# Building Hydrogen Bonding Networks with Protein Sequence Design Model

## An entirely learned method for protein sequence design can produce hydrogen bonding networks in protein cores

Damir Temira Christian Choeb Possu Huangc
aSummer Intern bMentor cPrimary Investigator
Unpublished,

### Abstract

The development of de novo proteins with the application of Computational Protein Design has been rapidly growing in the last few decades, while the primary strategy to achieve new proteins remains the same:

• Decide on a class of structure.
• Use software like Rosetta to design thousands of potential conformations.
• Minimize their free energies.
• Iterate.

However, with the rising amounts of crystal-structure data, more automated Machine Learning Models for Protein Structure Prediction are emerging. One example of a successful model explores the tractability of building side-chain conformers in a structure based context.

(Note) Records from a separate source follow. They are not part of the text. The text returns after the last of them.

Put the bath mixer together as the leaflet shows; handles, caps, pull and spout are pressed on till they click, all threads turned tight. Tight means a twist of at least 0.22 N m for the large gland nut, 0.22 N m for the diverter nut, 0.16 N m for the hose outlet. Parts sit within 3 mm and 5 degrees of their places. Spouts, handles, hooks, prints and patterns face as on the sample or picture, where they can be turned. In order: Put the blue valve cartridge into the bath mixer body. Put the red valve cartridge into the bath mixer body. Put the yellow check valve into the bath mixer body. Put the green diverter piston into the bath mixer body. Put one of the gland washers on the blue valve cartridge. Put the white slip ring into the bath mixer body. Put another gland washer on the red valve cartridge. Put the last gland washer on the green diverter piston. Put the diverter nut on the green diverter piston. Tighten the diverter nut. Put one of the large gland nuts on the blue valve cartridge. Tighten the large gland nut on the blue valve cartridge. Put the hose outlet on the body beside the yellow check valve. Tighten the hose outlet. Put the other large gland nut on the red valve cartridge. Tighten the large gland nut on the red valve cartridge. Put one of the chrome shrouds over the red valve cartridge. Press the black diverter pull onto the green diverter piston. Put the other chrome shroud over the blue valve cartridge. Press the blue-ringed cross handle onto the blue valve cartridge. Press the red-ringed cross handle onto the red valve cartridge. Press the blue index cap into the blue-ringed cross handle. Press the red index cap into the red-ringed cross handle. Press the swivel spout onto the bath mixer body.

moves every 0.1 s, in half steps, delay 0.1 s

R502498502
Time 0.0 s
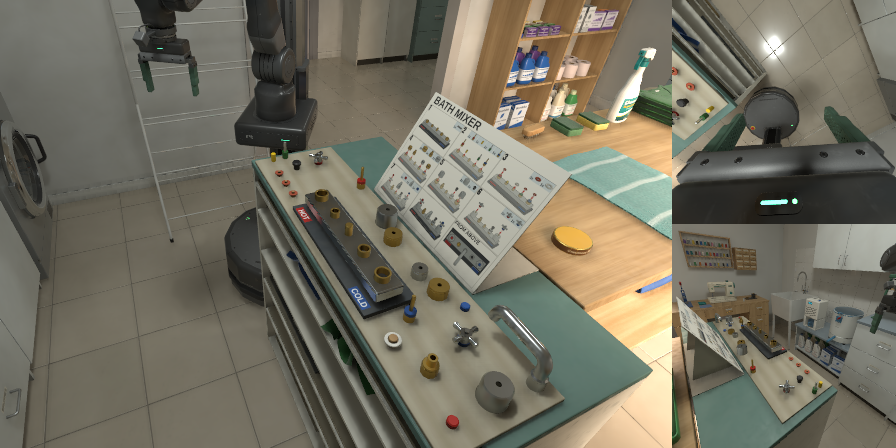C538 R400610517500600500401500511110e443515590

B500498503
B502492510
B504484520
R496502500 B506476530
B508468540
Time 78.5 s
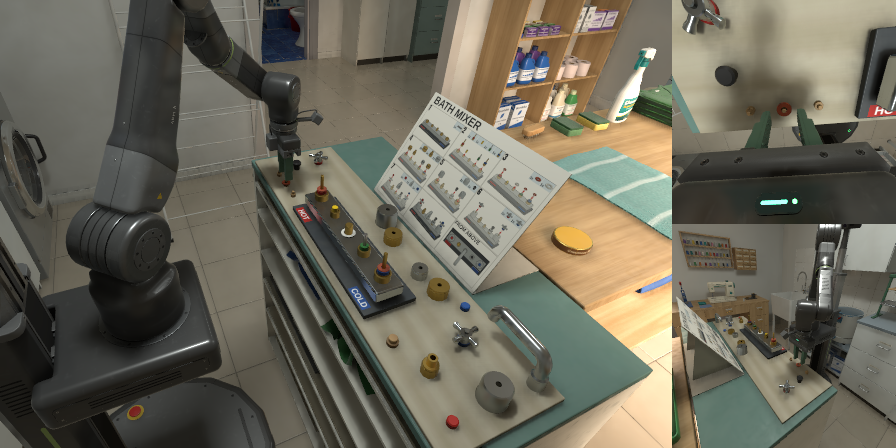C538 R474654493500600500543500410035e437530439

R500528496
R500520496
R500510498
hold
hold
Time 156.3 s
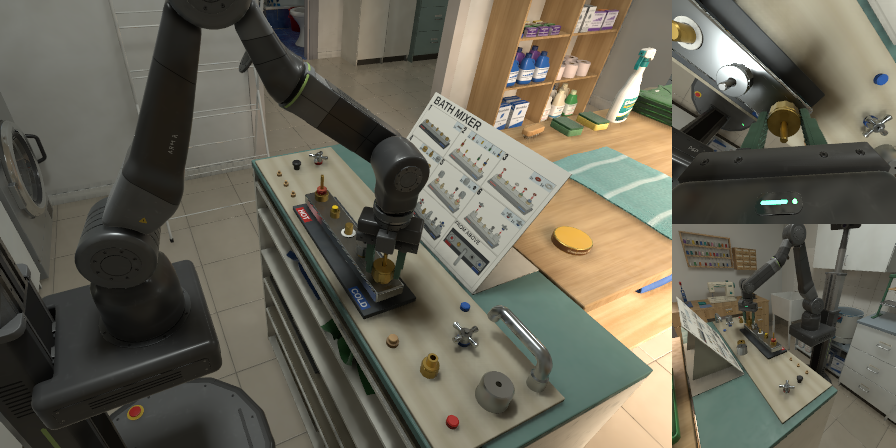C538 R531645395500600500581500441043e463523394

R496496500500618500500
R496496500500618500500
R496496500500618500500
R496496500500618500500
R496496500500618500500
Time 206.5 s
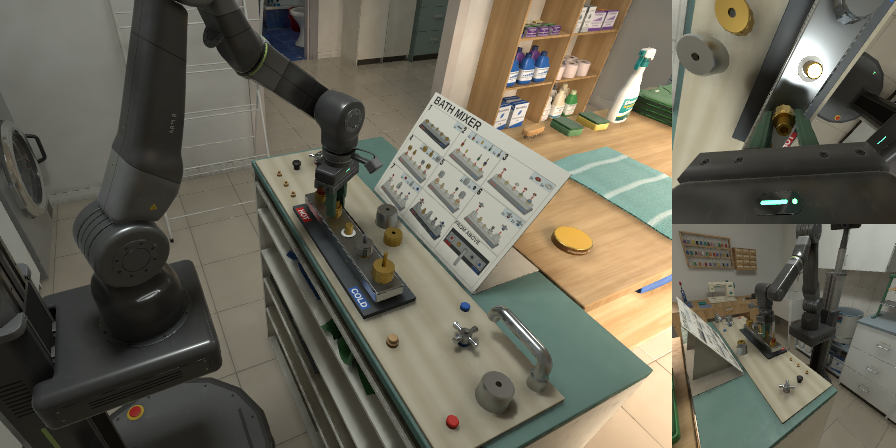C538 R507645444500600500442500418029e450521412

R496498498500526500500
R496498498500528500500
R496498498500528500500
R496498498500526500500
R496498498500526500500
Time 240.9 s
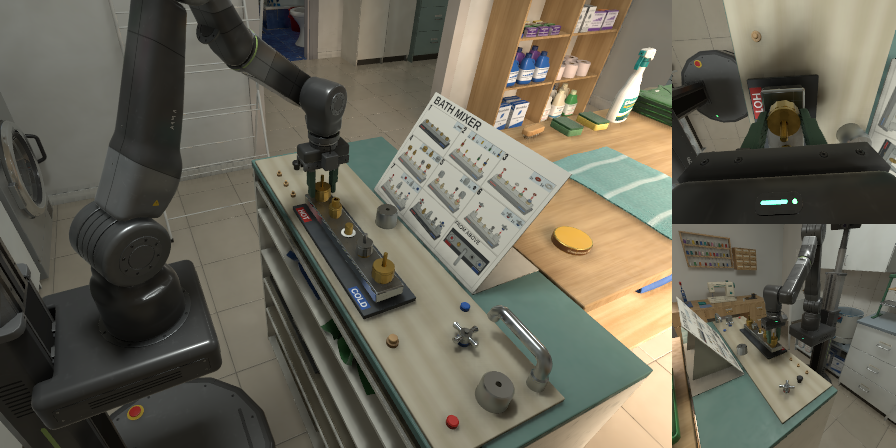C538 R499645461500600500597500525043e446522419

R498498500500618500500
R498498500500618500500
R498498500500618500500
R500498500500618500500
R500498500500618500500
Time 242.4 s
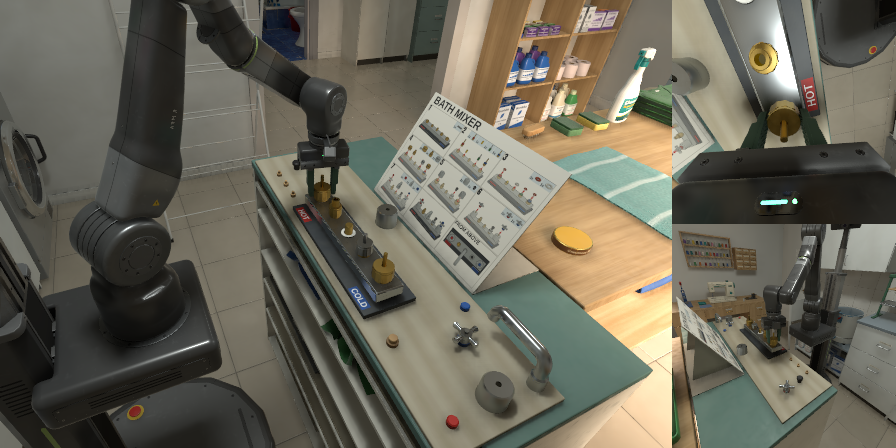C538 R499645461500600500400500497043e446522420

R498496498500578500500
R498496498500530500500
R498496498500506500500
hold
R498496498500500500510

The algorithm lacked the ability to control the design process to produce desired chemical structures, such as internal Hydrogen Bonding Networks between side-chains.

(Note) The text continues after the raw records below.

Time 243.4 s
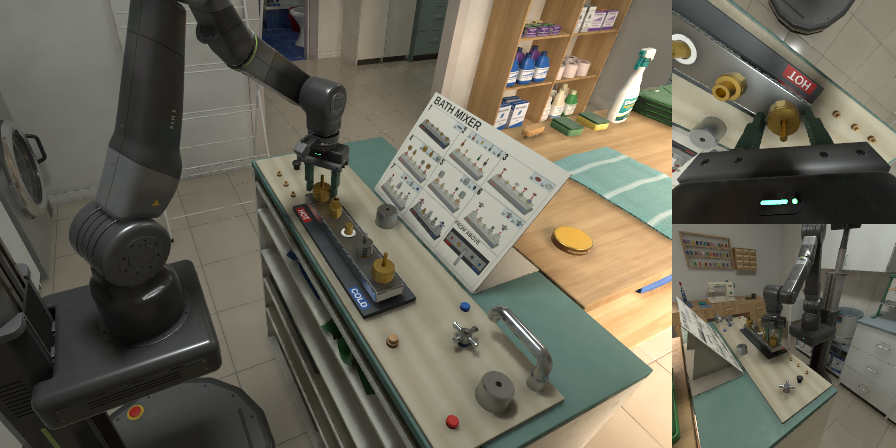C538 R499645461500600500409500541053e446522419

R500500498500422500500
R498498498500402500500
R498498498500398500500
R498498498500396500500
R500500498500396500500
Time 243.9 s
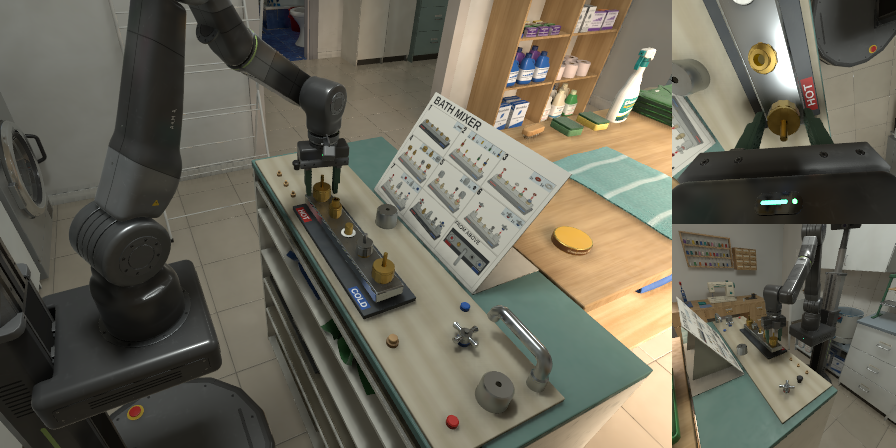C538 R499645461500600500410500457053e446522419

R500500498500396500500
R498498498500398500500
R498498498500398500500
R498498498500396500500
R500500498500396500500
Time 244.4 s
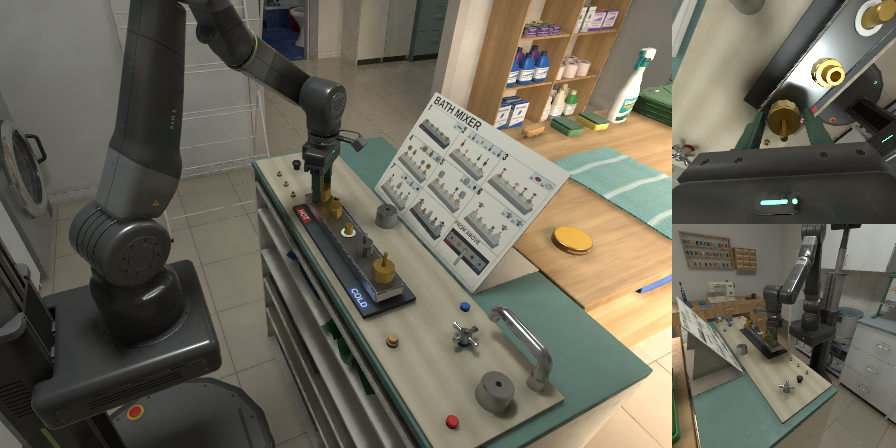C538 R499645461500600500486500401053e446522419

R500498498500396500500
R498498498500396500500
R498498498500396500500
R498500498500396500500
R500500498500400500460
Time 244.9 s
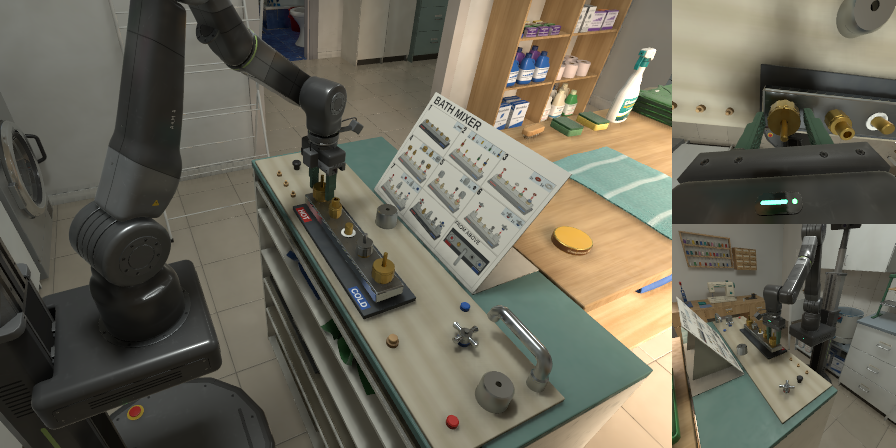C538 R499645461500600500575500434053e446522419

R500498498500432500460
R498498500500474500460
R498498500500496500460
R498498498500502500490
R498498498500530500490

The resulted functionality can take in a file with a command for each residue, thus limiting their potential identities and guiding the design in a specific way.

Below is an example of a resfile that sets constraints on particular residue during the design process. The first command ALLAA (Allow All Amino Acids) is a default constraint for all residues not mentioned after the START keyword. Following are command for particular residues, such as residue #65 is constrained to polar amino acids.

        ALLAA
START
34 ALLAAwc
65 POLAR
36 - 38 ALLAAxc
34 TPIKAA C
55 - 58 NOTAA EHKNRQDST
20 NATRO

### Protein Sequence Design Algorithm

The Protein Sequence Design Algorithm is a protein design tool that conditions on local backbone structure and chemical environment to produce conformations that generalize to backbones with unseen topologies, producing de novo sequences

The algorithm uses a 3-Dimensional Convolutional Neural Network that serves as a classifier trained on CATH 4.2 S95 domains. The model can predict amino acid types with 57.3% accuracy using the conditional model.

### Sampling Process

The algorithm expects that the likelihood of a given side-chain identity and the following conformation is dictated by the surrounding environment. It defines the environment $$env_i$$ as the combination of the backbone atoms $$X$$ and neighboring residues $$y_{NB(i)}$$.

$$p(y_i \mid env_i)= p(r_i \mid env_i) \prod\limits_{j=1}^4 p({\chi_j}_i \mid {\chi_1}_{:j-1}, r_i, env_i)$$

where $$r_i \in \{1...20\}$$ is the amino acid type of residue $$i$$ and $${\chi_1}_i, {\chi_2}_i, {\chi_3}_i, {\chi_4}_i \in [-180^{\circ}, 180^{\circ}]$$ are the torsion angles for the side chain.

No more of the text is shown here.